TypeScript (typecheck)

  • What: pnpm typecheck runs the compiler in noEmit mode.
  • Why: Ensures the whole project type-checks. Runs in pre-commit and CI so type errors are caught early.

Commitlint

  • What: Validates commit messages (e.g. Conventional Commits).
  • Why: Keeps history consistent and enables tools (e.g. release notes) that depend on message format. We combine this with Linear discipline: commits reference issue keys.

Prettier / format

  • What: Code formatting via Prettier (and project config in conf/).
  • Why: One style across the repo; lint-staged runs format on staged files so formatting is never a reason for CI to fail.

Semgrep

  • What: Static analysis for security and bug patterns.
  • Why: Pre-commit runs Semgrep so obvious issues don’t get committed.
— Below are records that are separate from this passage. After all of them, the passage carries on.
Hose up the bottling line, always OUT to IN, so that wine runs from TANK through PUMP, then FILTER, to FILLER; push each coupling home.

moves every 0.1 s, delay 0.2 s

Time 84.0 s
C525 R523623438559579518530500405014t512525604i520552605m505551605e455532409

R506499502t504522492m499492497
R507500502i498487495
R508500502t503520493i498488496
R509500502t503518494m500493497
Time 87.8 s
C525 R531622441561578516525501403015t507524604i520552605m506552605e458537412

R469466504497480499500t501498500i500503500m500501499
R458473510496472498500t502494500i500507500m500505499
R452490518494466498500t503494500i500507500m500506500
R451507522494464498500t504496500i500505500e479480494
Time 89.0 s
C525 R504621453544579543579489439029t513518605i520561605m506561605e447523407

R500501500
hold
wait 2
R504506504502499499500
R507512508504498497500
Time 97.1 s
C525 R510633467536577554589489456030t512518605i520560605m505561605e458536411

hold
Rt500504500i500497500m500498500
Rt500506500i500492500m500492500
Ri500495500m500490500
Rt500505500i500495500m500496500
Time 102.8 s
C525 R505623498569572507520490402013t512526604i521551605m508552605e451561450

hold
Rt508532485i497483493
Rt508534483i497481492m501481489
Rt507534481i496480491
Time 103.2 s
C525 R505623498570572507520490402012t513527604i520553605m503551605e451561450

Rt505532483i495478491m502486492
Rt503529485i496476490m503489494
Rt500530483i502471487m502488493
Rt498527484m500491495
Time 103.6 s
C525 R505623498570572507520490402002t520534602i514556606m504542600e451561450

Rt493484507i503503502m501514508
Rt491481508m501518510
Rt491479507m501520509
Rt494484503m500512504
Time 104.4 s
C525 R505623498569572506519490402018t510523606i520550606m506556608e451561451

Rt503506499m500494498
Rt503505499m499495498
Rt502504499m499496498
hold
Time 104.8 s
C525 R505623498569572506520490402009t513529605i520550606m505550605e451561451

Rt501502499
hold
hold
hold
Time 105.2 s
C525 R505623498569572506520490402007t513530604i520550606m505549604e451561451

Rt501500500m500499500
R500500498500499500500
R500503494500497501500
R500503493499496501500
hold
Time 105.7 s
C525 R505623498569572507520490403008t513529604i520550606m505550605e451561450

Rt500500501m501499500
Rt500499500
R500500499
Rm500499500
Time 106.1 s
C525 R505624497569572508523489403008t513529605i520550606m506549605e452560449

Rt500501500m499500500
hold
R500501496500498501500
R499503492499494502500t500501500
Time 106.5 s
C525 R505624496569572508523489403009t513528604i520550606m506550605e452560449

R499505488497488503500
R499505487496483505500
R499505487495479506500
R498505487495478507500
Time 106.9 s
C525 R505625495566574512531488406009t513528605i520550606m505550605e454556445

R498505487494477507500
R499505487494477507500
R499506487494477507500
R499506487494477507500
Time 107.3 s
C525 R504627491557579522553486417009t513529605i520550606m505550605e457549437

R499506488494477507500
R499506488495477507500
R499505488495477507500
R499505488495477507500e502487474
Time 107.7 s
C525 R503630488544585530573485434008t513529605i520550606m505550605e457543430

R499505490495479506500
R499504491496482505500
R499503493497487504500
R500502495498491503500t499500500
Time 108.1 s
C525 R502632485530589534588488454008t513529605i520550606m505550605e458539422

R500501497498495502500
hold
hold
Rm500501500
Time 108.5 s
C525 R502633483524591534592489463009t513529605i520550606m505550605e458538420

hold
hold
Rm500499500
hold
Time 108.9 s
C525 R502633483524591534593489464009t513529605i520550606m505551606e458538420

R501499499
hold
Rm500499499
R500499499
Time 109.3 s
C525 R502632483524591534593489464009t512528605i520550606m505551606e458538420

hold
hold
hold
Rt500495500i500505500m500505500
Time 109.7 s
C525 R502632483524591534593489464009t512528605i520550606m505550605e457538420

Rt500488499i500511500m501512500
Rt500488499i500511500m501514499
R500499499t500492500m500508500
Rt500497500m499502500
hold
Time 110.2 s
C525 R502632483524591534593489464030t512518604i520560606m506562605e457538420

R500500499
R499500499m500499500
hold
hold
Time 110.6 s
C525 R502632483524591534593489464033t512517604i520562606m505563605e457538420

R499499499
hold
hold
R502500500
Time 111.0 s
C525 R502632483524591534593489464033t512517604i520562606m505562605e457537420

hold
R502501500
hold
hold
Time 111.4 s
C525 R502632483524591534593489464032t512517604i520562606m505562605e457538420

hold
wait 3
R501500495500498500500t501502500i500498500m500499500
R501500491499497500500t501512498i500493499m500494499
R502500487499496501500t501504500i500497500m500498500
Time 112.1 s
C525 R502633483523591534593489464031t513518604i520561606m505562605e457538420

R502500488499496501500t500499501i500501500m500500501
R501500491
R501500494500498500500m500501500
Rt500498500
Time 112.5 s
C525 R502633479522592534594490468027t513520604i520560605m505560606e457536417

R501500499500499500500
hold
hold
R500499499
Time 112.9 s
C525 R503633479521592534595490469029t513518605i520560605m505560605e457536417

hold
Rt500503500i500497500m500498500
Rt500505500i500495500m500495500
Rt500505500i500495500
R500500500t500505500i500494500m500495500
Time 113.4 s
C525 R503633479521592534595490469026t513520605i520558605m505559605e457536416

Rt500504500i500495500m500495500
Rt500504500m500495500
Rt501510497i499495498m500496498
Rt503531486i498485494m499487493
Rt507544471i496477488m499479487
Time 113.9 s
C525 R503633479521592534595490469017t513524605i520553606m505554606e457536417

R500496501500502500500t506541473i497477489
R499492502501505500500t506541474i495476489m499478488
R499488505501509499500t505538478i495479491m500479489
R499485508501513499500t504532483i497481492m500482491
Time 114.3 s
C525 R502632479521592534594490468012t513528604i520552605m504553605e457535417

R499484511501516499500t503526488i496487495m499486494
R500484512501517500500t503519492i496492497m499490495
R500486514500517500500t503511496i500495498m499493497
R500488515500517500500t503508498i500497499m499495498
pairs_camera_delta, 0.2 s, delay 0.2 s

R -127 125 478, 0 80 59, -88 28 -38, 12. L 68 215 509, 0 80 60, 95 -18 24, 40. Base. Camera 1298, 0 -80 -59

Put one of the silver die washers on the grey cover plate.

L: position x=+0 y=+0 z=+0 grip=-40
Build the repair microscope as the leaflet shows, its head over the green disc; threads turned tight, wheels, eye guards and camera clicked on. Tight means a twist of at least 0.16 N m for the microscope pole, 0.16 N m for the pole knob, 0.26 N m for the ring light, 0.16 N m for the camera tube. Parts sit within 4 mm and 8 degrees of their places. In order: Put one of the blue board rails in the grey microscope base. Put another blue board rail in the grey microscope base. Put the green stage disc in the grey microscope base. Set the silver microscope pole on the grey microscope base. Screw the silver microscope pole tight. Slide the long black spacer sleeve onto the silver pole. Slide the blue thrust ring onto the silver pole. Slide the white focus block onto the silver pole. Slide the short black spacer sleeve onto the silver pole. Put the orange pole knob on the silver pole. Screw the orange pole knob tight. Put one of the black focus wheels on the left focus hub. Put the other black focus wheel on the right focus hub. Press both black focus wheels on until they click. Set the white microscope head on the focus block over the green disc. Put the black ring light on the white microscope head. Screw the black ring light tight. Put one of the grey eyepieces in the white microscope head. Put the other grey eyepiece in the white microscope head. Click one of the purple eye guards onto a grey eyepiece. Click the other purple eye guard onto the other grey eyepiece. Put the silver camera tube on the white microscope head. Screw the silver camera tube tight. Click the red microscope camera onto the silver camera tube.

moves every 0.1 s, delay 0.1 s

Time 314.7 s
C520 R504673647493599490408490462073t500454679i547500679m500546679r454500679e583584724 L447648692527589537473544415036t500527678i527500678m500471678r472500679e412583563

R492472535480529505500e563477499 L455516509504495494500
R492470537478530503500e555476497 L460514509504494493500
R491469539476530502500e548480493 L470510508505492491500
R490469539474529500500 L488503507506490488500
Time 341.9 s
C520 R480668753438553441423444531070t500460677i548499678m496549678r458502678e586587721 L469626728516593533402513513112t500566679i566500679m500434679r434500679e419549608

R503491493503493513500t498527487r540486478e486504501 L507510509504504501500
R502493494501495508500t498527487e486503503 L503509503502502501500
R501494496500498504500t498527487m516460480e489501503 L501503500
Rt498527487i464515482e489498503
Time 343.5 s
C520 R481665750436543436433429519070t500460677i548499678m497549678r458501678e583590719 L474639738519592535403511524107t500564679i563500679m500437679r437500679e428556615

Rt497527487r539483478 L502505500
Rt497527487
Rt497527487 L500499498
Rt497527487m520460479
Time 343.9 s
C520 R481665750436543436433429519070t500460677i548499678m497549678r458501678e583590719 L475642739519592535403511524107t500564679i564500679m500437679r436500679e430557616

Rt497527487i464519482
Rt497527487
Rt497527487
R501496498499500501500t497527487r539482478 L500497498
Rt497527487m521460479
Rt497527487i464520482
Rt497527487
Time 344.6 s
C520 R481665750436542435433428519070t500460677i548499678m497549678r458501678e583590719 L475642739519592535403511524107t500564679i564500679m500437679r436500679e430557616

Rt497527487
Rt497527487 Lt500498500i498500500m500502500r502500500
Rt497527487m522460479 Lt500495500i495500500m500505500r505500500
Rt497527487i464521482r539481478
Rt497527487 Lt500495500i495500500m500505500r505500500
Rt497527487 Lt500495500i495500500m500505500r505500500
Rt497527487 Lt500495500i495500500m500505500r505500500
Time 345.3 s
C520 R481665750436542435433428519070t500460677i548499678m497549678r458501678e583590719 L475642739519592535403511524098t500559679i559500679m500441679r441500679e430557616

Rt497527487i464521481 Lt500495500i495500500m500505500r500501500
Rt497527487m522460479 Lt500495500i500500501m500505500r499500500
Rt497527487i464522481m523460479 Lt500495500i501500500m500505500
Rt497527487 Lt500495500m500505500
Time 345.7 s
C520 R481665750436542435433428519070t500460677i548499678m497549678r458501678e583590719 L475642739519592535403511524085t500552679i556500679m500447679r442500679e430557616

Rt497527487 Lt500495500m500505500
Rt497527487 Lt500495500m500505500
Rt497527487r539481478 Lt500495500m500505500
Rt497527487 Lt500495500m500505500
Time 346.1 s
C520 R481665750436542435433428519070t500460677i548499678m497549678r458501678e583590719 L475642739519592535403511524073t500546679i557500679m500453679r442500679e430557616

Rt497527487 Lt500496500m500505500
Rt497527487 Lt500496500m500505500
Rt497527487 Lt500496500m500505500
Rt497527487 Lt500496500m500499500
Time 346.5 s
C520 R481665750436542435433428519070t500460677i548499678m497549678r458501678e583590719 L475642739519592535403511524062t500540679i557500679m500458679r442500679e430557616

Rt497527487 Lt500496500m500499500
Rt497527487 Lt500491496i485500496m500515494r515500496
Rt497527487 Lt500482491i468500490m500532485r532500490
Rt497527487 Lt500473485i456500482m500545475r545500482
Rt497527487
CI runs semgrep:ci to fail the build on findings. The assistant is told not to suggest skipping hooks; if Semgrep flags something, we fix or adjust the rule.

Summary

Together, Husky + lint-staged + ESLint + typecheck + commitlint + format + Semgrep + E2E form a local quality gate. The same stack (plus docs build and cycle check) runs in CI. When you add a new rule or tool (e.g. a new ESLint rule), document it here or in the Reference if it’s part of the AI ecosystem (e.g. a Cursor rule that references it).